According to the "Full Disclosure - The Internet Dark Age" paper (1) the N.S.A. can route a target who is using Tor into their "own" Tor network where they control all the nodes, thus compromising the security of the target. Does anybody knows how one can be sure that he is in the legitimate Tor network and not a fake one?

(1) http://cryptome.org/2013/12/Full-Disclosure.pdf

owenmarshall · on Dec 11, 2013

>Does anybody knows how one can be sure that he is in the legitimate Tor network and not a fake one?

I'm a bit uncertain that document is completely credible - it makes some claims that appear to be very wild, even given what we've seen so far.

But let's assume they're right about their Tor claim. Even if the NSA places you on a controlled Tor network, I could still read my gmail because the NSA would have to try to get around Google's SSL.

Some bad endpoints have been known to try and MITM SSL before, but always with self signed certificates, so if the user messed up it was down to them.

Of course, if our endpoints are run by the NSA, and the NSA have pressured other CAs to sign *.google.com, we can only depend on cert pinning. But it's the NSA, so how do we know that they haven't already backdoored my browser to change the pinned fingerprints...

But at the end of the day, the latest I'd heard from the Snowden revelations is that Tor is a major thorn in the NSA's side, so I'm inclined to believe that over this breathless PDF that makes all sorts of outlandish claims.

EDIT: From that PDF:

> When the DSL connection is established a covert DHCP request is sent to a secret military network owned by the U.S. Government D.O.D. You are then part of that U.S. D.O.D. military network, this happens even before you have been assigned your public IP address from your actual ISP.
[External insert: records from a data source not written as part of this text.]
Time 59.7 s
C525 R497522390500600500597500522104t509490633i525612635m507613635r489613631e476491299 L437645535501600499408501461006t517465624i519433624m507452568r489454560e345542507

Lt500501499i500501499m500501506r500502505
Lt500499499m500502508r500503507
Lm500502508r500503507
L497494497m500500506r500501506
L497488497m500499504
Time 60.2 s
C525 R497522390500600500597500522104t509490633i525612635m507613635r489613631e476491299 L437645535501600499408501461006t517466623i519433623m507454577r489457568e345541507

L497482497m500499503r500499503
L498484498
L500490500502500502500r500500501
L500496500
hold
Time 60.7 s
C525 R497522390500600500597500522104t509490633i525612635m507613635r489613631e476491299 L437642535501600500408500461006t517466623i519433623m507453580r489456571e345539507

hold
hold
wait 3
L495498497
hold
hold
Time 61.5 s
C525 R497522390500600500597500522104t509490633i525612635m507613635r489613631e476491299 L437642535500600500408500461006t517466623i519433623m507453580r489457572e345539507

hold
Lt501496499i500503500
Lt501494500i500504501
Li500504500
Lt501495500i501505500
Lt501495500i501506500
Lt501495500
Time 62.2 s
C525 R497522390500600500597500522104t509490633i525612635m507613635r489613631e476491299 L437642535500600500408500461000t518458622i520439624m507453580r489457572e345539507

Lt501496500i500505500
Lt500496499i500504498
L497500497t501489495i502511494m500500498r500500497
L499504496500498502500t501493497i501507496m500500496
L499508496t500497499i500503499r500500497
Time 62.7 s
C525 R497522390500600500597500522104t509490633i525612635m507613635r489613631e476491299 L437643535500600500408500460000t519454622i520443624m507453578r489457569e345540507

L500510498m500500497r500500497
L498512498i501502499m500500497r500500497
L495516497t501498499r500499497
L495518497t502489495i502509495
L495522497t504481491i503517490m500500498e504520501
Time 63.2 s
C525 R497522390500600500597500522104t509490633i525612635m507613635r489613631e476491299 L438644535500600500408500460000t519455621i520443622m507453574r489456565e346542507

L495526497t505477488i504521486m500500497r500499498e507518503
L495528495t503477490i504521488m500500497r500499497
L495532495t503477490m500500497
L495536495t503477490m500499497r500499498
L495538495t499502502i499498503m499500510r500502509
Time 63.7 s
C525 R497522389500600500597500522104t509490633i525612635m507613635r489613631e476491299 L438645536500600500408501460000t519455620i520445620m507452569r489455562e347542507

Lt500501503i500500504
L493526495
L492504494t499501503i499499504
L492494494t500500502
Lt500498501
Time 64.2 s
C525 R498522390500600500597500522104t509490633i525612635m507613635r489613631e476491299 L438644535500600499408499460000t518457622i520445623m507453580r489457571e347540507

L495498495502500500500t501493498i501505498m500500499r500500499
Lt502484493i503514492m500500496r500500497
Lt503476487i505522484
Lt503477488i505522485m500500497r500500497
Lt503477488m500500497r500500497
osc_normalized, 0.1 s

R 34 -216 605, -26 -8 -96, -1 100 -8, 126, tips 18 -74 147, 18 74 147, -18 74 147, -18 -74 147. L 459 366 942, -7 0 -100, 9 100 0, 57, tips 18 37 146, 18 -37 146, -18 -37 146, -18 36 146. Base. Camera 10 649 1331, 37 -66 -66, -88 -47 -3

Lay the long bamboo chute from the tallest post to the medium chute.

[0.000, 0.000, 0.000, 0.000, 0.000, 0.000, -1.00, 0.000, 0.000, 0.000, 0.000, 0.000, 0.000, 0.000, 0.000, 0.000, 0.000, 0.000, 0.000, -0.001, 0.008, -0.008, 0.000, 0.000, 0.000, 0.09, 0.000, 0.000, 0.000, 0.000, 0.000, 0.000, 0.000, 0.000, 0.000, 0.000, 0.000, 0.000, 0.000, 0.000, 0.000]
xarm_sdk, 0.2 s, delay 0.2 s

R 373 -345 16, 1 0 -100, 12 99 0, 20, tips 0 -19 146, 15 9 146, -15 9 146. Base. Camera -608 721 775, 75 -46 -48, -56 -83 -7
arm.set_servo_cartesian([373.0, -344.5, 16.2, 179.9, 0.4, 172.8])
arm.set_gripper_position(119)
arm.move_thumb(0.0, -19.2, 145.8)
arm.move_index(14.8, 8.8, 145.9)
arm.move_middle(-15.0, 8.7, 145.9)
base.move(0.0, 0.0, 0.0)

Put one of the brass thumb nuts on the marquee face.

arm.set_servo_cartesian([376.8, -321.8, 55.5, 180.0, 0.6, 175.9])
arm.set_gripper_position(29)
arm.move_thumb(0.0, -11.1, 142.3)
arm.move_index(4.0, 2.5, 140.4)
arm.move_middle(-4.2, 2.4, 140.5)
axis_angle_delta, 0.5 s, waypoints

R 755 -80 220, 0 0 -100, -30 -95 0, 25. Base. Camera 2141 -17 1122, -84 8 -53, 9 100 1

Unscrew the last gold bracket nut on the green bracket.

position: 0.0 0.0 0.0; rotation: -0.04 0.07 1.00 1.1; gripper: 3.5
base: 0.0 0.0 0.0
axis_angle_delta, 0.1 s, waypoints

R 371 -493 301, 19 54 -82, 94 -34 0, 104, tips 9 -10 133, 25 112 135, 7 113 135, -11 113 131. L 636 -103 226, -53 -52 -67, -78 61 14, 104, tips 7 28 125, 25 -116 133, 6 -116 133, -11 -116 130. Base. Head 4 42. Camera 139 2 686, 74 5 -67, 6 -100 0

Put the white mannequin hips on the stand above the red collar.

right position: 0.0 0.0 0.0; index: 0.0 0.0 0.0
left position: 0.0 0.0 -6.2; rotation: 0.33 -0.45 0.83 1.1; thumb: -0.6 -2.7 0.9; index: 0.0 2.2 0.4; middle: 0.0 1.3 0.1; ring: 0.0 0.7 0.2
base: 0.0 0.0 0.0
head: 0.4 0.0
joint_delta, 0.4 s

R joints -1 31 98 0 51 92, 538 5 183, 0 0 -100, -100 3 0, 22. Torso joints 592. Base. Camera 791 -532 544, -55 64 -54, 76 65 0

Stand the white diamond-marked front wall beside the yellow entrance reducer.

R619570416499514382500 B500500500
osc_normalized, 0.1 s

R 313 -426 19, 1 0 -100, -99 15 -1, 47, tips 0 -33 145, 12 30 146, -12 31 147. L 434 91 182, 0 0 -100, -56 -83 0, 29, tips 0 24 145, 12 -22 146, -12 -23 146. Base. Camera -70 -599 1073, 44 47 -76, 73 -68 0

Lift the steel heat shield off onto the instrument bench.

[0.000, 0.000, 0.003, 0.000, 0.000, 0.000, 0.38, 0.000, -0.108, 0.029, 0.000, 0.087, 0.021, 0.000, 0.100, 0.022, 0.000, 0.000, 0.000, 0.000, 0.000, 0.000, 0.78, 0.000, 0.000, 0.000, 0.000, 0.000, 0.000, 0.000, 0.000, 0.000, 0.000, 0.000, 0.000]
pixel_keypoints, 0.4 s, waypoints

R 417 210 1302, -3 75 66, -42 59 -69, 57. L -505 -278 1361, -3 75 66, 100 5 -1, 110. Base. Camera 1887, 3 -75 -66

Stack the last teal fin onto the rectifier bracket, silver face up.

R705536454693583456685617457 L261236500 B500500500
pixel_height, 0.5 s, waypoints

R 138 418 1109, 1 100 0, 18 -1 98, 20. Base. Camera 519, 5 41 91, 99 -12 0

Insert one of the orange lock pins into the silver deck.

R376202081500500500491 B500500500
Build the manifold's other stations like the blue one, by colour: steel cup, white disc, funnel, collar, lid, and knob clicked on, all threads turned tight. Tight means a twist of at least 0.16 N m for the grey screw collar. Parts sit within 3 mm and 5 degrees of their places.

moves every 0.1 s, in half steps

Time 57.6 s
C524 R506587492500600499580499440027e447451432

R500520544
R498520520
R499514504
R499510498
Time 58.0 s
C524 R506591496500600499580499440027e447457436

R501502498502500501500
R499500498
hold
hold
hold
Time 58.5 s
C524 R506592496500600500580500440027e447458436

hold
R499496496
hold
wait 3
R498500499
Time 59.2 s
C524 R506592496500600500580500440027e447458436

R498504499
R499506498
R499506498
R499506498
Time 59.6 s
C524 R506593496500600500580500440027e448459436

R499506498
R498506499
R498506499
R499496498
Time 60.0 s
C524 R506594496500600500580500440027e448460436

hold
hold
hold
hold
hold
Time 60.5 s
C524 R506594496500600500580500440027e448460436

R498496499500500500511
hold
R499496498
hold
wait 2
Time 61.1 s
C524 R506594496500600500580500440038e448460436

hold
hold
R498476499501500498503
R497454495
That stretches the bounds of credulity - it assumes that a giant government-mandated conspiracy exists between ISPs, device manufacturers, networking developers... even with what we've seen so far it's impossible to swallow.

bdb · on Dec 11, 2013

The entire premise of that paper is misguided. It's fairly common for large providers[1], e.g., BT, Sprint, T-Mobile, to use several of the non-Internet-connected DOD /8s for management addresses, once they've exhausted RFC1918.

[1] http://seclists.org/fulldisclosure/2012/Feb/319

yuvadam · on Dec 11, 2013

You can read your Gmail over HTTPS, but Tor hidden services generally do not use SSL/TLS (since they _are_ the exit node for that connection).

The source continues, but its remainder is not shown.